MXNetError: ImageRec need opencv to process

I’m trying to train the MXNet resnet-50 model from the finetune notebook (Fine-tune with Pretrained Models — mxnet documentation)

and I keep encountering the following error on my Jetson Xavier NX:

MXNetError: Traceback (most recent call last):
File “/home/nvidia/mxnet/mxnet/src/io/iter_image_recordio_2.cc”, line 260
MXNetError: ImageRec need opencv to process

It seems to not have access to opencv even though I have Opencv4.5 installed. I’ve tried re-installing mxnet 1.7 several times (following the instructions from Jetson zoo) with no luck getting this to work.

I even tried modifying the autoinstall_mxnet.sh file prior to install by changing the line
"sudo make -j$(nproc) install && "
with
"sudo make -j$(nproc) USE_OPENCV=1 USE_BLAS=openblas USE_CUDA=1 USE_CUDA_PATH=/usr/local/cuda USE_CUDNN=1 install && "

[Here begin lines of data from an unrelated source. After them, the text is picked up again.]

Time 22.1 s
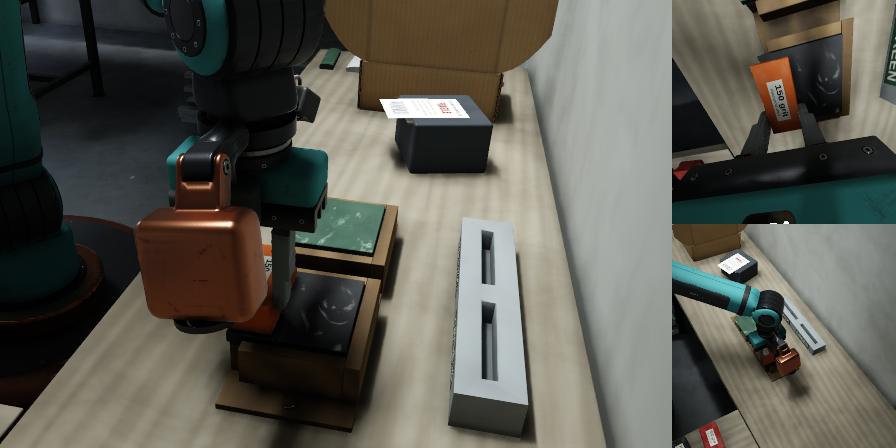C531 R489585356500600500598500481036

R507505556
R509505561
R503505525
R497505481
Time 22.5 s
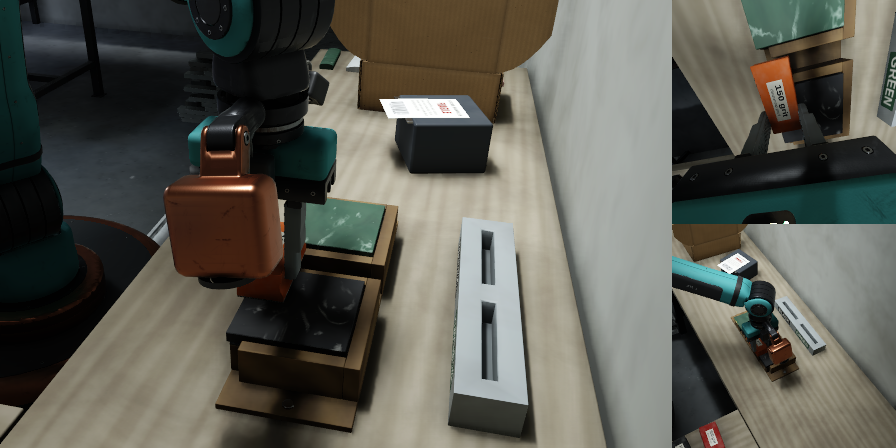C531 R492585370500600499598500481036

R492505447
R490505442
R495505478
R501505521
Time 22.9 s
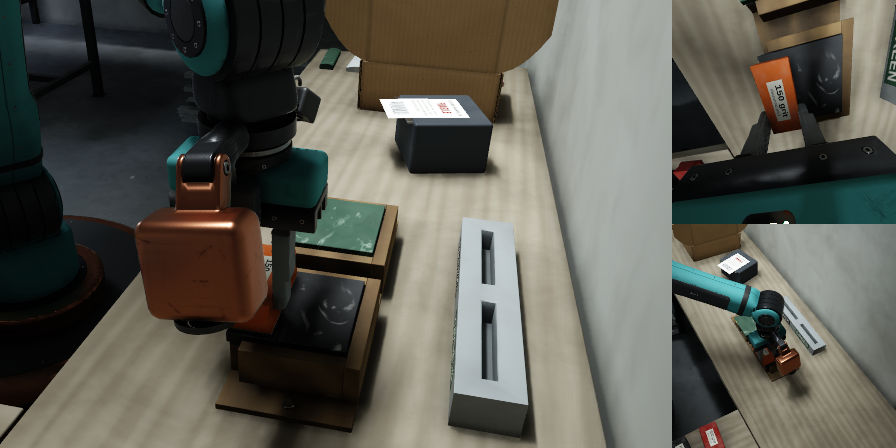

That didn’t seem to work. Any ideas what is wrong?

Hi,

The package doesn’t build with OpenCV support.
Could you turn it on and build it from source?

Thanks.

I built mxnet from source using the above autobuild_mxnet.sh script but its giving me an error when I try to use it on the command prompt:

Any ideas?

Hi,

Which branch do you build from.
It seems that ndarray class occurs from branch 1.6.x.
https://github.com/apache/incubator-mxnet/blob/v1.6.x/python/mxnet/init.py#L33

Thanks.

From JEP/autobuild_mxnet.sh at master · AastaNV/JEP · GitHub
script, I built using
git clone GitHub - apache/incubator-mxnet: Lightweight, Portable, Flexible Distributed/Mobile Deep Learning with Dynamic, Mutation-aware Dataflow Dep Scheduler; for Python, R, Julia, Scala, Go, Javascript and more --branch v1.7.x --recursive mxnet

So its mxnet v1.7.x. Are you saying that v1.7.x won’t work for the autobuild_mxnet.sh install? I ask because it seemed to work fine with the autoinstall_mxnet.sh install.

Hi,

The class exists in branch 1.6.x or newer.
So it should be included in v1.7.x also.

We are going to check this issue internally.
Will update more information later.

Thanks.

Ok I’ll try again with v1.7x. Should I use the autobuild_mxnet.sh script? Please let me know. I really trying to get this working. Thanks.

Hi,

We can build MXNet v1.8.0 on JetPack 4.5.1 and the mx.nd can work without issue.
Could you give it a try?

1. Put autobuild_mxnet.sh (3.5 KB) and mxnet_v1.8.x.patch (2.4 KB) in the same folder.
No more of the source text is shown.